Our Fight Through a Difficult Year: An Update on Kai
Somehow, it has been almost a year since I updated this blog. I have kept my commitment to regularly updating on Instagram, but I understand not everyone follows along there. Last year was a DOOZIE, and this year, well, it hasn’t been easy, but we have been steadily healing from a really tough 2024.
It still feels like we are playing whack-a-mole with tumors as they pop up. Last year, we fought off four new tumors, mostly with radiation. The chemo we were administering seemed to keep things somewhat under control—preventing the fast-growing tumors that ATRT is known for—but we were still seeing spots pop up and threaten to make things even worse. Once they get going, they start to multiply quickly if left alone.
On top of the tumors, last year we also lost the use of Kai's pituitary gland. We replaced its function with a medication called Desmopressin, or DDAVP. It’s a tricky one. Kai took on swallowing pills with no issue, but we then had to tackle how his metabolism and other medications affected it. He might need more or less at any given time, and it has to be managed with incredible care, as the medication controls his sodium and potassium levels. If those get out of whack, there can be swelling in his brain, and we definitely notice it causes headaches, appetite loss, and behavior changes.

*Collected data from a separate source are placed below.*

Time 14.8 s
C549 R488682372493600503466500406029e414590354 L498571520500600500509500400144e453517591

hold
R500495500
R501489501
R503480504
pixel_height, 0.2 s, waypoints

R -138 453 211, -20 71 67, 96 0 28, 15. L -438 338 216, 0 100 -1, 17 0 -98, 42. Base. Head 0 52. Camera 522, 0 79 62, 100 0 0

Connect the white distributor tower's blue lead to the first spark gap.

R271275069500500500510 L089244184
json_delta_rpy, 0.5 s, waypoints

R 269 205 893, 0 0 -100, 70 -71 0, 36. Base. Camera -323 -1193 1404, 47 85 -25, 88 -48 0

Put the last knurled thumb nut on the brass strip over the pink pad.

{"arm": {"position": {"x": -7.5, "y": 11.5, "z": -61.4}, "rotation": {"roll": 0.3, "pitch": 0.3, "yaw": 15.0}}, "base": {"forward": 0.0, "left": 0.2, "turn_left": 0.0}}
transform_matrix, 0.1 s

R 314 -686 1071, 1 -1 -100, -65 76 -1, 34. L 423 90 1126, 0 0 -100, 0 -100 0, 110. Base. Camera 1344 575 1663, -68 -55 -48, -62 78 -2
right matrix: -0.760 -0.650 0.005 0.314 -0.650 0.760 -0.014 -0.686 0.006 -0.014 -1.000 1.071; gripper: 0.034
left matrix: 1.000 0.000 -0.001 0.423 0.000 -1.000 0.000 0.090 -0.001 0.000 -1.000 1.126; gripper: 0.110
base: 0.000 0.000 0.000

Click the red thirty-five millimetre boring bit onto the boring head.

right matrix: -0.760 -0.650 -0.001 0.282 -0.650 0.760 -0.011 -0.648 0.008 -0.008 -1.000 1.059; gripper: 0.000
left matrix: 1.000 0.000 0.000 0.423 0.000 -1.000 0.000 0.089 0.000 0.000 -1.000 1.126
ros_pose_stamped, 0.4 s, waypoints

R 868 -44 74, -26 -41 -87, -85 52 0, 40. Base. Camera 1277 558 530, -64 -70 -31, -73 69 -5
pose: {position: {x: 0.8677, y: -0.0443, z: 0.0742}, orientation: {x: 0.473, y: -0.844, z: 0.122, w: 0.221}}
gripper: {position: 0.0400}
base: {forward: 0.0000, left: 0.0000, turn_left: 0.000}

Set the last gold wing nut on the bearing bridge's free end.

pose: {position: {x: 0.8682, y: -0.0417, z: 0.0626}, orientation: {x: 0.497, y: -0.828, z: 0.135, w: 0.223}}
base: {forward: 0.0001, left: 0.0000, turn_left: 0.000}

This Year's Journey: Trials and Tough Decisions
This year, we started a new drug called Gemcitabine, which we hoped might pass the blood-brain barrier and attack the tumors. But with scans in February, we saw new ones. We gave the drug a little more time to work and even added Topotecan via his shunt to ensure the drugs were getting into his brain, but it wasn’t enough. A scan in April showed more progression.
By July, we saw additional growth and decided we had to do radiation again. This would be his 65th dose of focal proton radiation, and this one would be tricky. The two new tumors were on and right next to an area we already radiated back in 2021. Thankfully, given the time that had passed, the tissue had healed, giving us a better chance of walking away without major damage. Still, the risks were there: loss of mobility, memory loss, cognitive damage, and significant inflammation.
In August, we went down to San Diego once again for 10 rounds of focal radiation. We had to stop the chemo and assume it wasn’t working.
A Welcome Reprieve and Good News
September was for rest and recovery. His little brain got a wonderful break, and despite small bouts of aggression and confusion, it was nothing major. He got to spend time at school with his friends, feeling pretty good, and it was just amazing to witness.
In late September, we had scans, and they looked pretty good. No new disease, and the two tumors we treated seemed to be mostly gone with minimal inflammation. It’s all we could ask for.
Where We Are Now
This brings us to October. We’ve now started Tazmetostate. It’s honestly not a drug I thought we would have to start. We have avoided it for some time because it only has a 30% chance of keeping the tumors at bay, and it is known to cause secondary blood cancers. It’s not something you ever want to subject your child to, but we are running out of options.
We need science to catch up, and fast. We need something that might help without causing him more pain. We have our eye on a trial called LP-184 and are hopeful it might become available for kids soon. It was tested in adults with ATRT and appeared to be well-tolerated, so we are extremely hopeful we will have the opportunity to participate.
As a parent and a human, this is the hardest thing I’ve ever done. To watch my sweet boy fighting so hard, to see him feel unwell while there is very little I can do about it, is torture no one should have to shoulder.
Today, we go for lab tests to see how his body is handling the new drug, and then we continue on, as long as he tolerates it. We continue to do our best to make memories with our sweet love and hope, hope, hope we are given more time.